You can read the wikipedia page for context (https://en.wikipedia.org/wiki/Naive_Bayes_classifier). A simple way to implement the classifier is as follows.

  1. For each received training document split it into words (a very simple approach is splitting by ' ',',','.',';','!','?'). Each training document also comes with an associated topic.
  2. You need to keep and update the count statistics for each (word, topic) pair. For example if you've seen so far 10 "business" documents and 5 "entertainment" documents with the word "car" on them your system needs to know that "car": {"business": 10, "entertainment": 5}. Your system should know this for all words. your system should also keep the global topic counts, e.g., if it has seen 235 entertainment documents {"entertainment": 235}.
  3. When the program receives a test document, the goal is to predict a topic for this document. For this you can run the Naive Bayes inference. For this, you can compute the probability of the document being of any of the topics and then select the topic with higher probability. You can compute the score of each topic t given document d as follows:
score(t, d) = log(p(t)) + sum(log(p(w_i|t)))

which is the probability of the topic times the sum of the probabilities of each word w_i given the topic. We're summing logs instead of multipling probabilities to avoid numerical problems. More details:

p(t) = "Number of documents seen with topic t" / "Total number of documents seen"
p(w_i|t) = "Number of documents of topic t seen with word w_i" / "Number of documents seen with topic t"

With this information the system should be able to compute score(t, d) for all possible t topics, choose the one with the highest probability and answer that.

Database

The system should store all incoming training data in a database. The database schema should be made intelligently, such that training and testing is efficient. This means that for either the training or testing calls, the number of read and write operations should be as small as possible. For example, just storing the list of documents one per row in memory or in a table will not work since then for every testing call the system would need to consult all training documents read so far to produce a classification - this is not acceptable, as the complexity would grow linearly with the number of ingested documents.

A viable option here is to use the "Entity Framework Core" C# library with an SQLite database.

Deliverable

You need to deliver a standalone software project, written in C# ".NET 5". The program can use existing library/frameworks, provided those are freely available and that we can install and run the program on our side (Windows/Linux).

Important: The classifier algorithm part must be implemented from scratch (not by importing an existing library).

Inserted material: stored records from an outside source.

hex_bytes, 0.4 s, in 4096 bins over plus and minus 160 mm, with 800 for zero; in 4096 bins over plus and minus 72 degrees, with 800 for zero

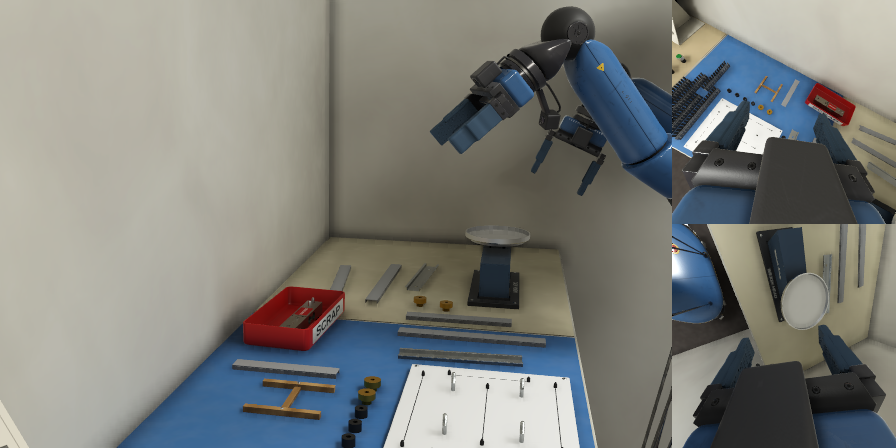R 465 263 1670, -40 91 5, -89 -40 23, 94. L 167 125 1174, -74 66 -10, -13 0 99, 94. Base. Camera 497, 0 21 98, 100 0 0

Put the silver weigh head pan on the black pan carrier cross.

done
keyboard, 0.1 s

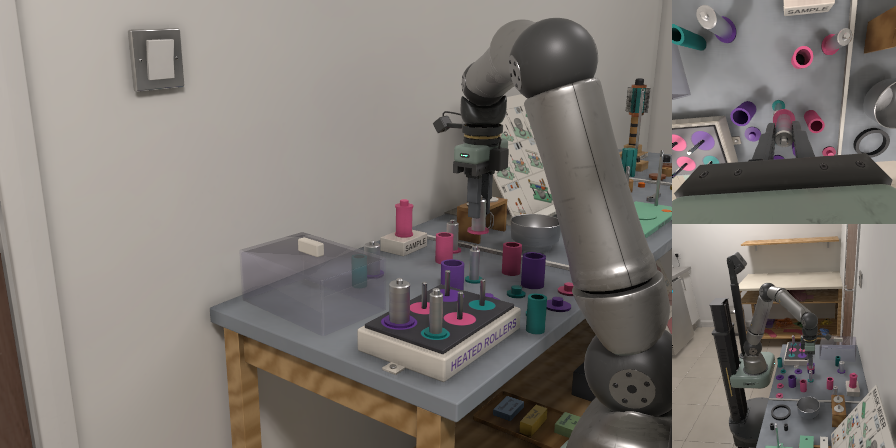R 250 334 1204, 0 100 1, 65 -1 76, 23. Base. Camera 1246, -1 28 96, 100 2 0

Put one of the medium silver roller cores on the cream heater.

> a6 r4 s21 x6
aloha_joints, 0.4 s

When the program starts, it should launch the web service on http://localhost:8080 and start listening for API requests.

We'll evaluate your project submission according to:

  1. Correct implementation of the web service and classifier.
  2. Code quality, readability, organization and comments.
  3. Scalability of the proposed approach.
  4. If the server is terminated for any reason and then restarted, it should maintain the state (what it has learned from the training data seen so far) in the database.